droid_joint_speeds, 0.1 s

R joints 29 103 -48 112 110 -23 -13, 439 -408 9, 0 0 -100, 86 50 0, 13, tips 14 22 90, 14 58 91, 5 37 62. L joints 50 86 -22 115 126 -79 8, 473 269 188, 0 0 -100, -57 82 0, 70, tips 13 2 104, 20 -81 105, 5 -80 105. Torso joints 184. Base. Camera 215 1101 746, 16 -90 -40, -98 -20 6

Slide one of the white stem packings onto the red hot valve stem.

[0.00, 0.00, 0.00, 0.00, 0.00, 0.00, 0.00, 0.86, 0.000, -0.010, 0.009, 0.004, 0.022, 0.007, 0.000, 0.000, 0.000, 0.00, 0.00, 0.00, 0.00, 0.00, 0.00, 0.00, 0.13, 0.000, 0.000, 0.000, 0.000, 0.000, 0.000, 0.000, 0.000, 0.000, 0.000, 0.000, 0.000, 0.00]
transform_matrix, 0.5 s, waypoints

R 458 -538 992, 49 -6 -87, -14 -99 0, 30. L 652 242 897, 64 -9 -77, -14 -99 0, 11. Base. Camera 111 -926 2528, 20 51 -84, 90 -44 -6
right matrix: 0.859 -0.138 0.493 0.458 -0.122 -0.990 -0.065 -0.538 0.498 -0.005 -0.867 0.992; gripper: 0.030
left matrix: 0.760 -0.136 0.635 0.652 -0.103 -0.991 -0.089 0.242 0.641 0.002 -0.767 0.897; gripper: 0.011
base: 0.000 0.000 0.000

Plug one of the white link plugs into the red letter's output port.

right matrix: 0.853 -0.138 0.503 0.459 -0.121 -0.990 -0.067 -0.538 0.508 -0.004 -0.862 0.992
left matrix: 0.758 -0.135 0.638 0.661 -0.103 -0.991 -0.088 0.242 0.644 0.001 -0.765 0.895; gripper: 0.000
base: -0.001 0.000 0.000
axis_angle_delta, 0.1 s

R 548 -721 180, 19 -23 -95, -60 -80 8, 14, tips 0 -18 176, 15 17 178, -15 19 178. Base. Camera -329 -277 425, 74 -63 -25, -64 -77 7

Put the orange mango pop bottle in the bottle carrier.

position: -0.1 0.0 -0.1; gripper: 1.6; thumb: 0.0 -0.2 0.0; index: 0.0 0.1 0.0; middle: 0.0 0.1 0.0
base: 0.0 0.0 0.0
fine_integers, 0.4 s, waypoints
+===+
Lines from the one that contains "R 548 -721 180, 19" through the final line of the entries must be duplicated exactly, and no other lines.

R 548 -721 180, 19 -23 -95, -60 -80 8, 14, tips 0 -18 176, 15 17 178, -15 19 178. Base. Camera -329 -277 425, 74 -63 -25, -64 -77 7

Put the orange mango pop bottle in the bottle carrier.

position: -0.1 0.0 -0.1; gripper: 1.6; thumb: 0.0 -0.2 0.0; index: 0.0 0.1 0.0; middle: 0.0 0.1 0.0
base: 0.0 0.0 0.0
fine_integers, 0.4 s, waypoints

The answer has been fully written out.